Notwithstanding the fact that wine making in some form is one of the oldest human preoccupations practiced in the hill country of the eastern Mediterranean and has seen an economic rise over the past 30 years, it would be difficult or even preposterous to claim that local wine culture is firmly on the way of fulfilling its utmost potential and reaching superior maturity. Its market power in terms of per capita wine consumption is minuscule by comparison with the old-established European wine countries but also by lateral comparison to production and per capita consumption in up-and-coming wine making and exporting countries of the 21st century like Argentina, Chile, Australia, or South Africa.

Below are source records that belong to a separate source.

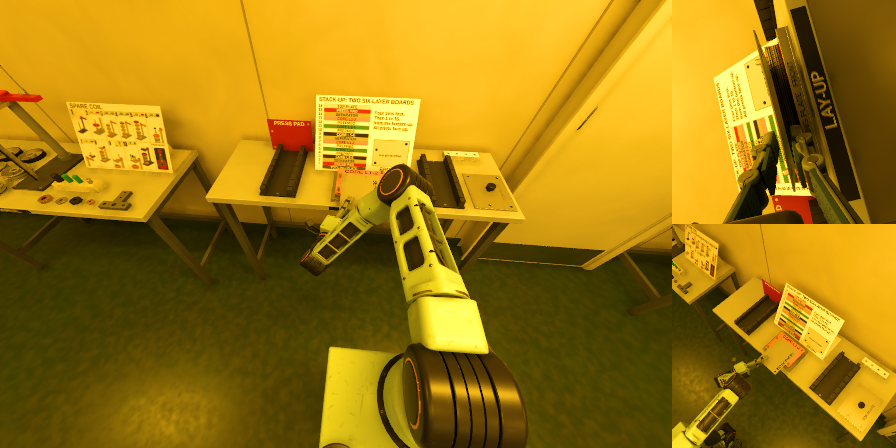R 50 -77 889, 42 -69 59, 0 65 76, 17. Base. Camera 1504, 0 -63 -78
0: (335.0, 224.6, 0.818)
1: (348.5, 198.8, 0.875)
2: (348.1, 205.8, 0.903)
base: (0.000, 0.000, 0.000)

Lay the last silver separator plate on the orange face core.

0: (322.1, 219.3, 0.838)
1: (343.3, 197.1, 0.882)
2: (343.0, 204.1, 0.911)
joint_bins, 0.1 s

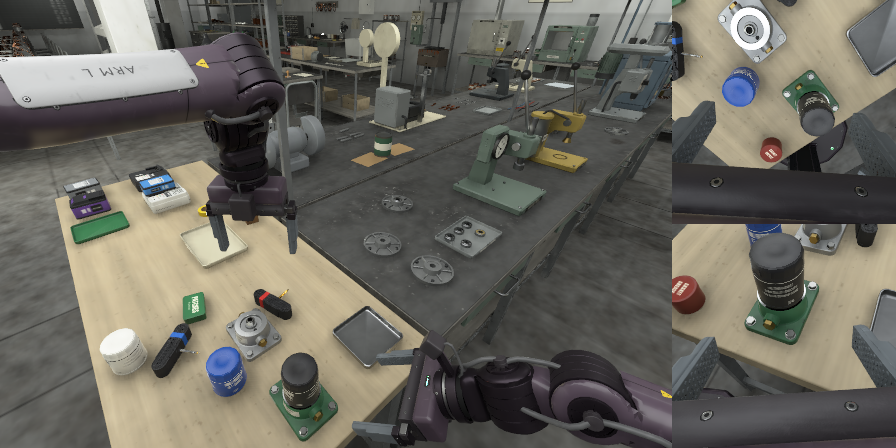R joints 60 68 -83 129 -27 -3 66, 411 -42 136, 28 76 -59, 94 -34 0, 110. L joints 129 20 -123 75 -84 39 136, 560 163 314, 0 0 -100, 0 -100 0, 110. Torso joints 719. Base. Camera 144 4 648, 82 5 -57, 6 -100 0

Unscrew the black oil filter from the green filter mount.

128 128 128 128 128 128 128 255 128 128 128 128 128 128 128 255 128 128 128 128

Furthermore, noting a data deficiency on wine and spirits as part of what still appears as an endemic data gathering weakness of the Lebanese economy, it would be an illusion to think that this sector is fully transparent in terms of its economic role. This opacity unfortunately extends to absence of knowledge on the number of viable enterprises and their output capacity as well as the number of sustainable jobs that are created by the sector directly and indirectly. Lastly, from the supply chain and talent perspective, wineries and their non-viticulture input needs, appear to be hardly integrated with either the manufacturing industry or native vocational or university education.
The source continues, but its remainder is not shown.